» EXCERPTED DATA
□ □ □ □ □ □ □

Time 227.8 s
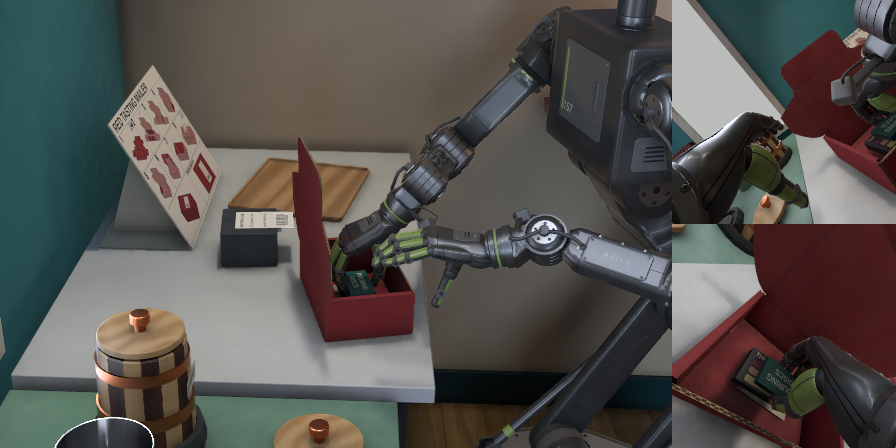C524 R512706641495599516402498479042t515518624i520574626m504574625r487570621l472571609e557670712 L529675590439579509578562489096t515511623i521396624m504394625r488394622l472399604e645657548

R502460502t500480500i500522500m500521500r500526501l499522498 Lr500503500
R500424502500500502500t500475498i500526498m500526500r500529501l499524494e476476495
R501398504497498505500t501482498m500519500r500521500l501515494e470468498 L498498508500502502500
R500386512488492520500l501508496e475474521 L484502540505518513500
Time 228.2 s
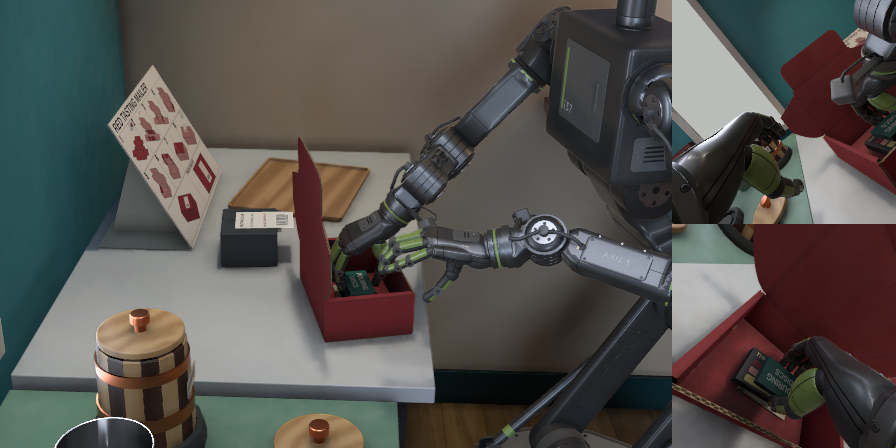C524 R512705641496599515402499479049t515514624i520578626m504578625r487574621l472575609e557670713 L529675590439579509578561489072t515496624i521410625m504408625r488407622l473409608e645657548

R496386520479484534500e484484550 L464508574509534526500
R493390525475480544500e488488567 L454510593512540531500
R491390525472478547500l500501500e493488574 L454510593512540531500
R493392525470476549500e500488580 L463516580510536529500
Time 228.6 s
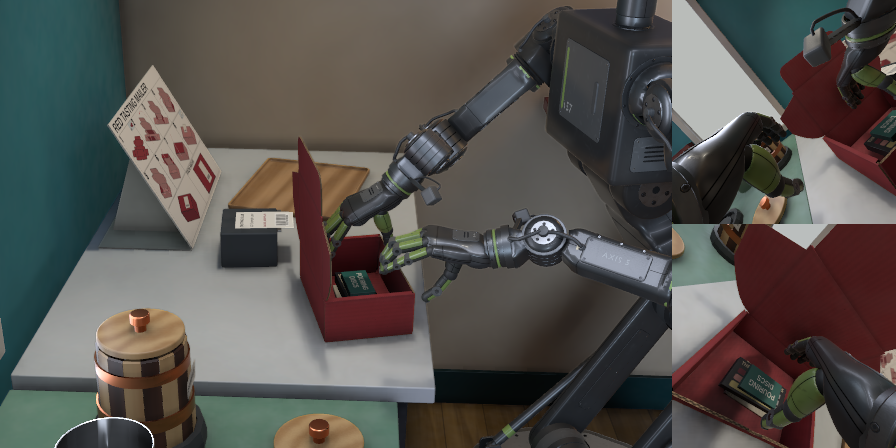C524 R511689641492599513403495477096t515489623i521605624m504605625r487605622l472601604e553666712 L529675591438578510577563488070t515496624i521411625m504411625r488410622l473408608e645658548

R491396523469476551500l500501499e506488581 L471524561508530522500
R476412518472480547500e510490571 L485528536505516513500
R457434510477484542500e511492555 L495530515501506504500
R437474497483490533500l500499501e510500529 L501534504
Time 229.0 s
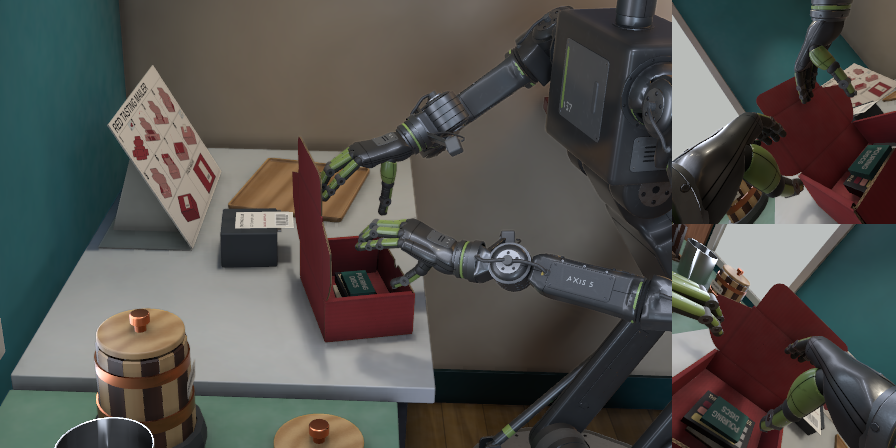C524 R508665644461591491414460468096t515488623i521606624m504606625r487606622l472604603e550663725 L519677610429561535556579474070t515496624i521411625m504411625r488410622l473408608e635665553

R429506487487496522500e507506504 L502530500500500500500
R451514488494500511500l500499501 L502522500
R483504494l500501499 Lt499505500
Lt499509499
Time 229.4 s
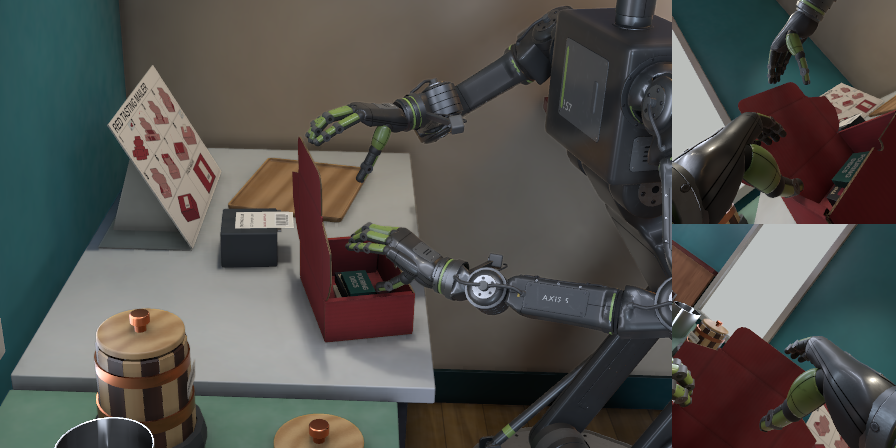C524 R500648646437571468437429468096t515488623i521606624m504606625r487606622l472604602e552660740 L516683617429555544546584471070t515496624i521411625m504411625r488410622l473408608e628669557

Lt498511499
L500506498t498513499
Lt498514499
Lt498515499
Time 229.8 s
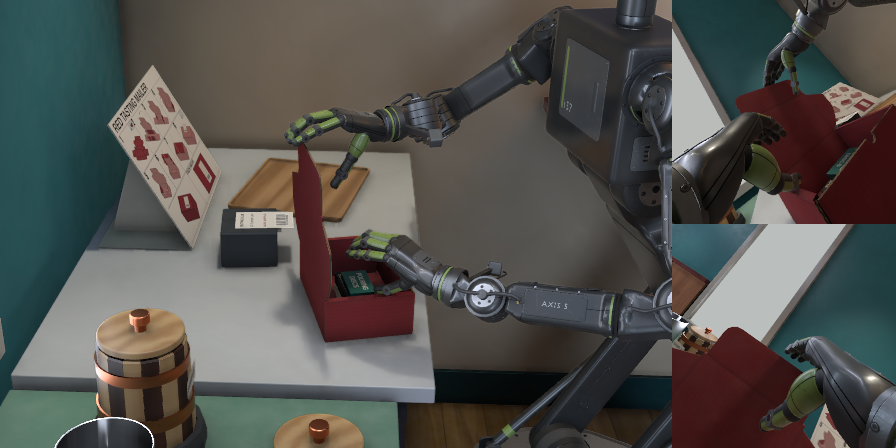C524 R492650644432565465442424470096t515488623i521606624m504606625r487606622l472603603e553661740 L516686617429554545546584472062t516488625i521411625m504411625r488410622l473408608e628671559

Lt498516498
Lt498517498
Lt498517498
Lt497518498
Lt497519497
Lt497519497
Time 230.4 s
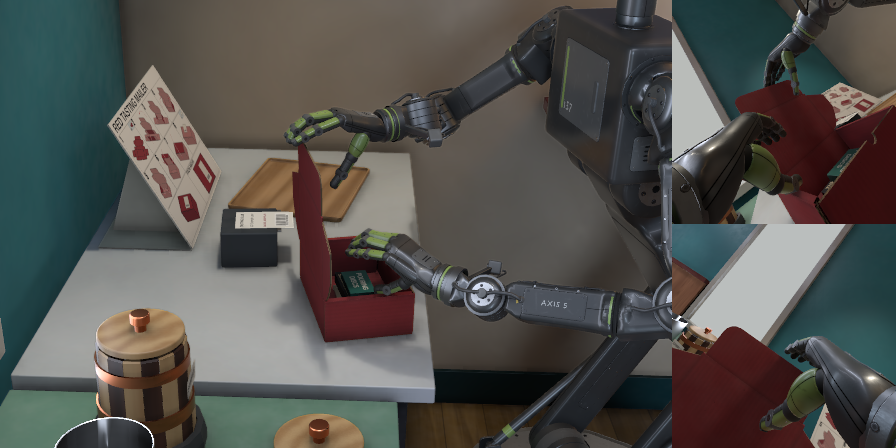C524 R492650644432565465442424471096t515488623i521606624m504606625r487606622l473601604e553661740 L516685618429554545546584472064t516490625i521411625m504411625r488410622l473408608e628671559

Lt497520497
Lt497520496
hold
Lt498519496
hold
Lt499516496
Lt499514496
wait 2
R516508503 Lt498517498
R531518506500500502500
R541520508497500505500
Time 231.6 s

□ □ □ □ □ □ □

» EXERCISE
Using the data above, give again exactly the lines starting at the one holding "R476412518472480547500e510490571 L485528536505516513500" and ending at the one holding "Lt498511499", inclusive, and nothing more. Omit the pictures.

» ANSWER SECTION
R476412518472480547500e510490571 L485528536505516513500
R457434510477484542500e511492555 L495530515501506504500
R437474497483490533500l500499501e510500529 L501534504
Time 229.0 s
C524 R508665644461591491414460468096t515488623i521606624m504606625r487606622l472604603e550663725 L519677610429561535556579474070t515496624i521411625m504411625r488410622l473408608e635665553

R429506487487496522500e507506504 L502530500500500500500
R451514488494500511500l500499501 L502522500
R483504494l500501499 Lt499505500
Lt499509499
Time 229.4 s
C524 R500648646437571468437429468096t515488623i521606624m504606625r487606622l472604602e552660740 L516683617429555544546584471070t515496624i521411625m504411625r488410622l473408608e628669557

Lt498511499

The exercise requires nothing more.